The changes made to the SME growth markets should also be noted. These were created in 2014 as a special category of multilateral trading facilities (MTF). It was not intended that an MTF, in the general category, have a segment registered as an SME growth market. It is this possibility that is recognized by the 23 October 2024 Directive, which has led to a change in the definition of MTFs and the adaptation of the SME growth market regime.
Regulation 2024/2809
The 23 October 2024 Regulation mainly amends the Prospectus Regulation of 14 June 2017 and the Market Abuse Regulation of 16 April 2014. The aim, as regards the former, is to remove the obstacles represented by the length, complexity and high cost of drawing up the prospectus and, as regards the latter, to enhance legal clarity, remedy the disproportionate nature of the requirements imposed on issuers and increase the overall attractiveness of the European Union’s capital markets, while ensuring an appropriate level of investor protection and market integrity. Numerous provisions of these texts have therefore been amended.

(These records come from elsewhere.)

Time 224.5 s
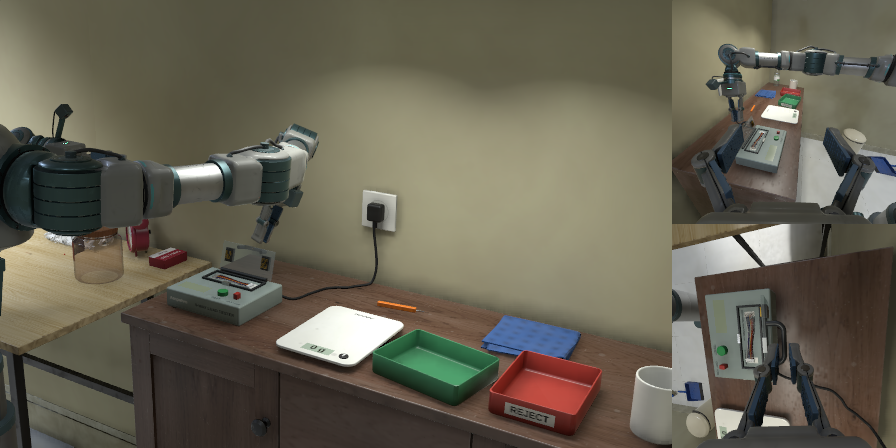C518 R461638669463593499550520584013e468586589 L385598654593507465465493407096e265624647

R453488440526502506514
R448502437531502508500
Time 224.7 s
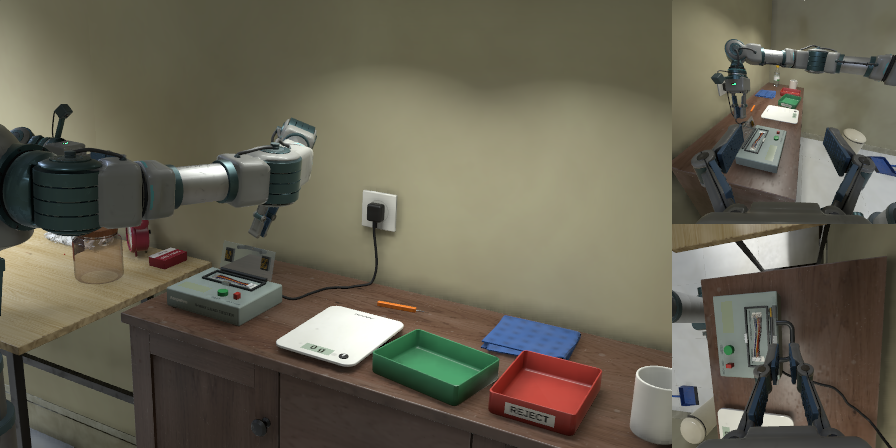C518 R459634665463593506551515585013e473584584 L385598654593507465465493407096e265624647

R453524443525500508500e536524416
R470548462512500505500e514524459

The scope of the obligation to draw up a prospectus and the exemptions from this obligation have been amended. The ‘EU Growth Prospectus’, which concerns SMEs, becomes the ‘EU Growth Issuance Prospectus’. The simplified prospectus for secondary issues and the EU Recovery Prospectus are replaced by a new document called the ‘EU Follow-On Prospectus’. It should also be noted that the securities prospectus must have a maximum length (300 A4 pages when printed), that the equivalence regime for prospectuses drawn up in accordance with the legislation of a non-Member State has been revised to make it more functional, and that the language regime has been amended to authorize, in addition to the language accepted by the Member State, the use of the ‘language customary in the international sphere’ when the offer of securities to the public or admission to trading is requested only in one Member State: previously, only the language accepted by the Member State was permitted.

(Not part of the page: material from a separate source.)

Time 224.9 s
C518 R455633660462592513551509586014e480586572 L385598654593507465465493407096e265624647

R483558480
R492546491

Issuers must publish inside information about themselves. The regime for such disclosures is amended to exclude the disclosure of information relating to interim stages. Amendments have also been made to the rules on market soundings, as well as to the reporting obligations imposed in the event of share buybacks and to the regime for exchanging information with national authorities. A mechanism known as ‘cross-market order book surveillance’ or CMOBS is to be introduced to enable authorities to detect market manipulation more effectively on markets with a significant cross-border dimension. The sanctions regime has also been amended to make them proportionate to the size of the company, the aim being to avoid discouraging SMEs from listing on a market. A specific sanction, ‘as an alternative solution’, is provided for when the legal entity to be sanctioned is an SME.